Update a large table
“Updating”a large table may be time-consuming.
Here is a summary of steps that use the INSERT … SELECT method:
1. Create a temporary table with the same table schema.
2. Copy all the data from the actual table to the temporary table using INSERT … SELECT method. Make sure that the column that needs to be updated to 0 (zero) has value 0 (zero) in the SELECT clause.
3. Drop the actual table. If the large table has constraints and indexes, make sure that you have the scripts to re-create them.
4. Rename the temporary table to the name of the actual table. Recreate any constraints and indexes.
I like the SELECT … INTO method. So here are the steps:
1. Create a temporary table with the same table schema using the SELECT … INTO method. The data is also copied to the temporary table at the same table the temporary table is created. Make sure that the column that needs to be updated to 0 (zero) has value 0 (zero) in the SELECT clause.
2. Truncate the actual table.
3. Use INSERT … SELECT method to insert the data from the temporary table to the actual table.
4. Drop the temporary table
My-coworker took my suggestion and eventually “updated” the column with all 0 (zero) value.
But it puzzled me that how she got the timeout error. “Updating” a big table might take a long time, but where is the timeout from?
Then it dawned on me that she is not “updating” the table using T-SQL, rather modifying the big table by using the table designer in SQL Server Management Studio.

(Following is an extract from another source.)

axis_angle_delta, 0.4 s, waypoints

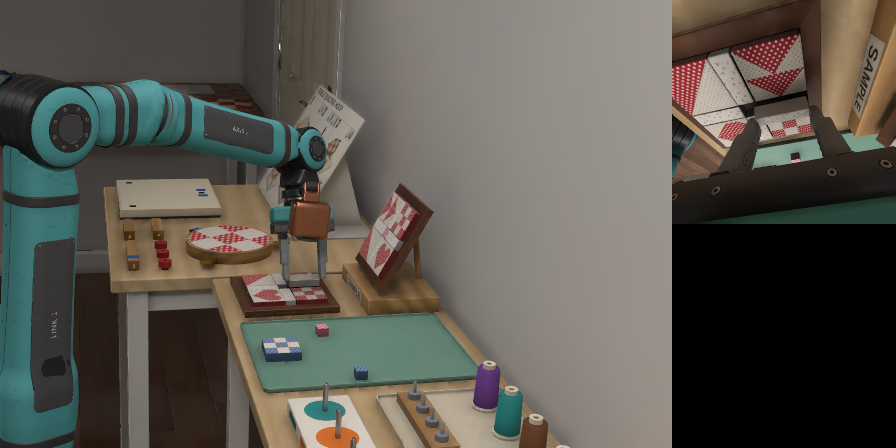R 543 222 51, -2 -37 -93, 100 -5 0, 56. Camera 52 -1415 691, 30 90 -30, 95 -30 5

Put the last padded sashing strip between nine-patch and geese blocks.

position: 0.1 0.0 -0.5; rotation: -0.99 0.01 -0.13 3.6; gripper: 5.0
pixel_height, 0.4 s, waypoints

Then I found this Microsoft article.
Although I prefer coding everything in T-SQL, there are programmers who use SQL graphical tools instead. Information from this article can be helpful.
Here is a summary from the article.
When you try to modify a large table by using the table designer in Microsoft SQL Server Management Studio, you may receive an error message that is similar to the following:
Unable to modify table.
Timeout expired. The timeout period elapsed prior to completion of the operation or the server is not responding.
This behavior occurs because of the transaction time-out setting for the table designer and for the database designer in SQL Server Management Studio. By default, this setting is 30 seconds.
From the Tools à Options à Designers à Table and Database Designers, you can change this setting ‘Transaction time-out after’ to a higher number.
Notice that this setting differs from the setting in the Execution time-out box in SQL Server Management Studio. By default, the setting in the Execution time-out box for Query Editor in SQL Server Management Studio is zero. Therefore, Query Editor waits infinitely for the query to finish and never times out.
To resolve this by-design behavior, use one of the following methods:
- Click to clear the Override connection string time-out value for table designer updates check box for the table designer and for the database designer in SQL Server Management Studio. See the option in the first screenshot.
- Specify a high setting in the Transaction time-out after box for the table designer and for the database designer in SQL Server Management Studio. Also see the option in the first screenshot.
- Modify the large table by using Transact-SQL statements in Query Editor in SQL Server Management Studio. This is my recommendation to my co-worker. Make sure you don’t use the UPDATE statement directly on the large table, use a temporary table and take advantage of the bulk load optimizations in T-SQL with the INSERT … SELECT method or the SELECT … INTO method.
Now I wonder how my co-worker reacted when I sent her the T-SQL script to “update” the table to resolve the time-out issue.
Calculated Field has existed in Reporting Services since version 2005. SSRS 2005 did not have the most attractive user interface design, so this pretty useful feature stayed hidden from me until version 2008.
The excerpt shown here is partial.